Como a palavra “acidentalmente” deixa bem claro as pressões seletivas da Seleção Natural não envolvem qualquer tipo de consciência – para desespero dos criacionistas de designers inteligentes. O algorítimo darwiniano é nada mais do que uma receita que independe do substrato, dadas as condições e ingredientes certos ela sempre funcionará mecanicamente. Essa é a famosa perigosa idéia de Darwin esmiuçada por Daniel Dennett (1995).

Então podemos pensar que o “Vou te dar muita pressão” não passa de um absurdo criacionista, pois Darwin mostrou concretamente que o sujeito da oração (sem duplo sentido religioso heim! Eu quis dizer “frase”) não é indeterminado nem está oculto, é inexistente. Darwin ainda acrescenta que “No sentido literal da palavra, não há dúvida que o termo Seleção Natural é um termo errôneo; mas quem jamais criticou os químicos, por se servirem do termo afinidade eletiva falando de diferentes elementos? […] Todos sabem o que significam e o que querem exprimir estas expressões metafóricas e que são quase necessárias para a concisão.”

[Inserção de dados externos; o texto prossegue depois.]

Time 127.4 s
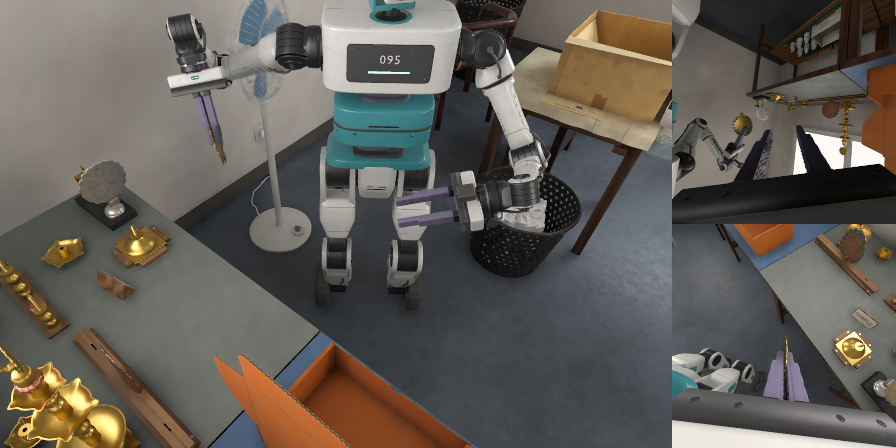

Mas será que todo termo evolucionista “seleção” está tão isento de vontade própria assim? Mas é claro que não! E foi o próprio Darwin quem matou a charada descobrindo a Seleção Sexual. Ao contrário do sentido totalmente casual e mecânico do “seleção” da Seleção Natural, a Seleção Sexual envolve sim uma vontade direcional. Mas não uma vontade direcional divina, uma vontade literalmente animal. Essa vontade intencional própria é uma das maiores pressões seletivas na evolução dos animais, pois são as mentes dos próprio animais que exercem pressão evolutiva em outros animais.
As mentes, enquanto funcionamento do sistema nervoso, são tão materiais quanto o funcionamento do liquidificador. O interessante é que um simples processo mecânico não-intencional pôde originar aparatos complexos e intencionais como as mentes animais (que maravilha de idéia perigosa). E são as escolhas por livre e espontânea vontade dessas mentes que são o obvio sujeito oculto por trás da frase de funk.

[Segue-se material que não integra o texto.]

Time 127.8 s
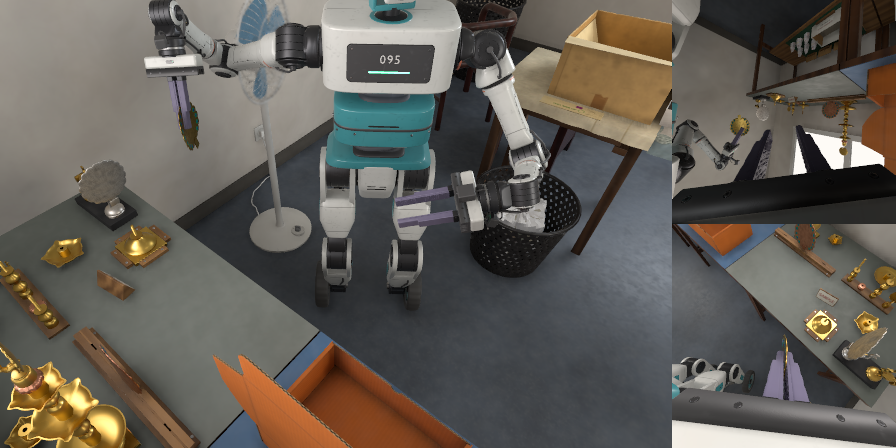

Agora que percebemos que o “eu” oculto no “Vou te dar muita pressão” não é divino, mas sexual olhamos com outros olhos o óbvio sentido sexual da letra. Além disso, as pressões seletivas intencionais não estão só restritas às escolhas que os animais fazem intra-especificamente como na seleção sexual, pois até quando se relacionam com outras espécies sejam animais ou plantas estão “dando muita pressão” também. Mas, é claro que as forças são maiores na difícil vida intra-específica grandemente abarcada pela Seleção Sexual.
Chegado o estranhamento, vamos aos indícios. Se existe uma diferença qualitativa da pressão metaforicamente seletiva da Seleção Natural para a pressão literalmente seletiva da Seleção Sexual esperaríamos encontrar adaptações mais refinadas, complexas e mais bem esculpidas fruto das pressões intencionais.

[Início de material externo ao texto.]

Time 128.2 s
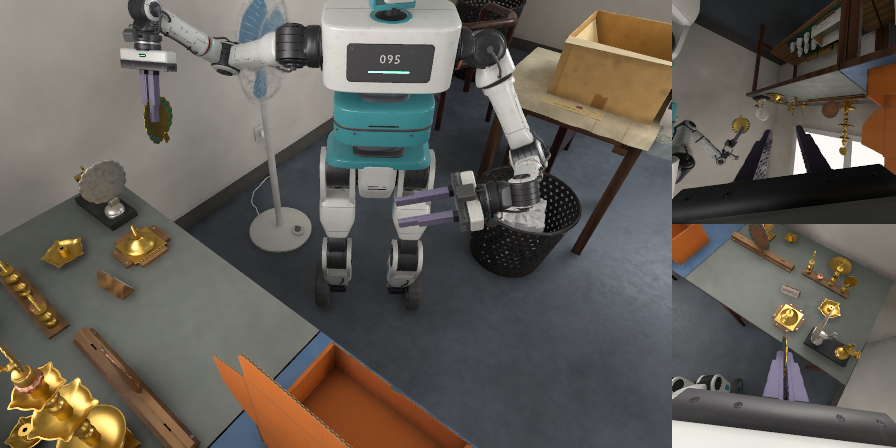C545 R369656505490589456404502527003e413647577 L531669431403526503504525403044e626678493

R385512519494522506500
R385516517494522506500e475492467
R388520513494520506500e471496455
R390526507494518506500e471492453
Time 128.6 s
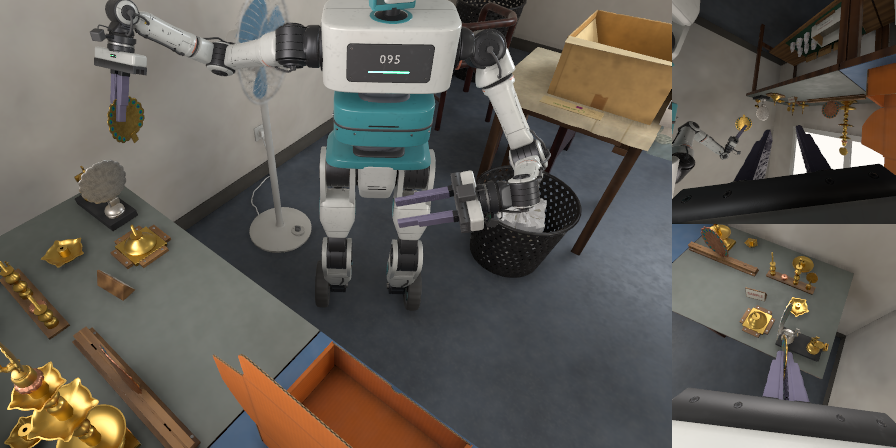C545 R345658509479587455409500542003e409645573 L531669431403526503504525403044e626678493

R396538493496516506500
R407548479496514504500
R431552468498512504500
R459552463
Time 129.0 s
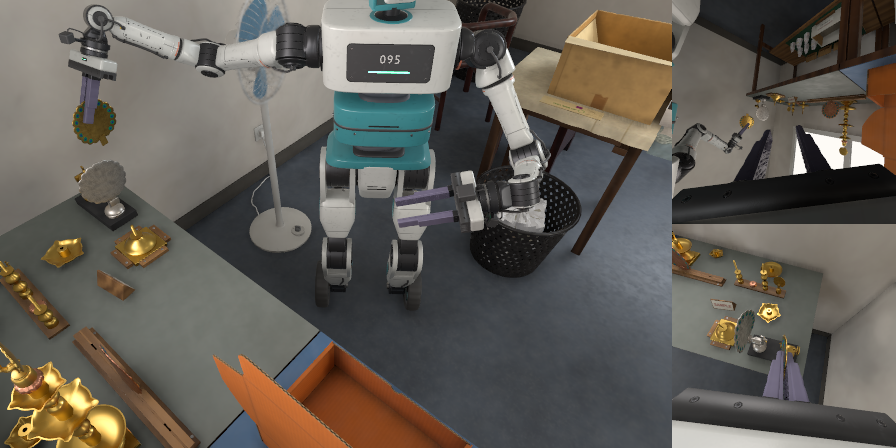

Aqui veremos um vídeo sobre como a paisagem passiva das florestas pressionou o canto das aves florestais para sons mais simples, com notas longas bem demarcadas e com menos variação de notas – características sonoras que escapam às barreiras refletoras de sons das folhas. Veremos também como a pressão seletiva é diferente no alto na floresta do chão dela. Em quanto que neste vídeo veremos como a paisagem psicológica intencionalmente ativa das aves moldou as mais requintadas cores e exibições de corte.
Depois desse texto você nunca mais ouvirá o Bonde do Tigrão do mesmo jeito. Porque o simples ato de escolher ouvir sempre ou nunca mais ouvir essa música já é “dar muita pressão” literalmente.
Referência
Carvalho, E. M. M. (Org.) (1986). O Pensamento Vivo de Darwin. São Paulo: Martin Claret.
Dennett, D. (1995). A perigosa Idéia de Darwin. Rio de Janeiro: Rocco.